Charme du chat 2 - Chapitre 3

Chapitre 3

J'essayai de me tenir droite, sortis lentement des vêtements du placard et les enfilai à la hâte. Je me regardai dans le miroir

: cheveux longs, silhouette frêle et expression de peur sur le visage – pas très élégant. J'essayai longuement des vêtements devant mon reflet avant d'enfin trouver mon bonheur.

Je suis sorti de la salle 501 et j'ai pris l'ascenseur pour monter à l'étage pour la première fois.

Alors voilà comment sont les gens. J'ai vu ces fantômes dans la cage d'escalier, ils me faisaient des grimaces.
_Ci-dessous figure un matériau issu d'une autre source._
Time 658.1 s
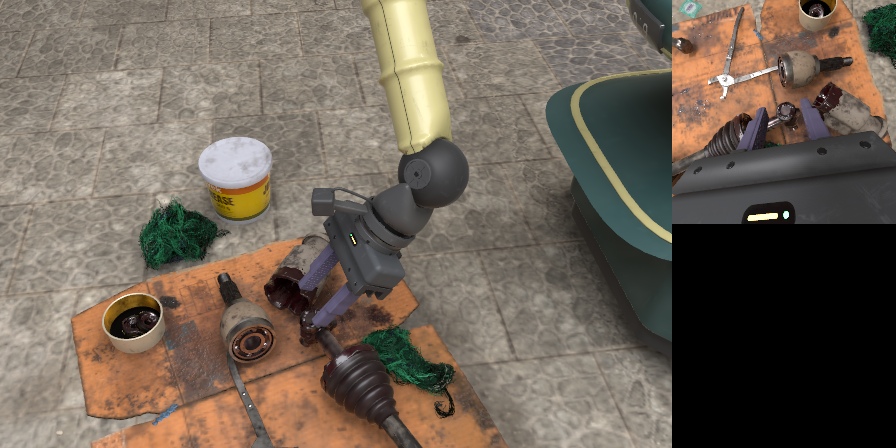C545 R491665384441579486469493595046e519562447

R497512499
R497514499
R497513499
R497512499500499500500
Je m'en fiche. Quant à l'homme qui m'appelle Lili, je m'en fiche.

Je n'avais pas la clé pour entrer, je ne pouvais donc pas passer par la fenêtre comme avant. Je n'avais d'autre choix que de m'asseoir près de la porte et d'attendre. J'avais terriblement mal au ventre

; je savais que c'était dû à la perte de mon essence. Un démon sans essence est comme une personne sans cœur

: incapable de survivre. Je préférerais donner mon essence à Jiongying en échange de cette illusion.

J'ai de plus en plus mal au ventre. Le temps passe, pourquoi n'est-il pas encore revenu

? Sait-il que je suis en train de mourir

? Sait-il à quel point le chat souffre en ce moment

?

La douleur m'a lentement fait perdre connaissance. Soudain, une voix m'a demandé à l'oreille : « Tu le regrettes ? » C'était Jiongying. J'ai ouvert les yeux ; elle était à côté de moi, tenant mon noyau interne dans sa paume. « Je te donne dix secondes pour réfléchir, dix… neuf… huit… »

À chaque compte, j'avais l'impression d'être piquée par des aiguilles de partout, et la douleur et l'inconfort ne cessaient de s'aggraver. Je contemplai mon centre intérieur qui émettait une faible lumière, semblable aux petites étoiles que je voyais le matin, diffusant une lueur envoûtante.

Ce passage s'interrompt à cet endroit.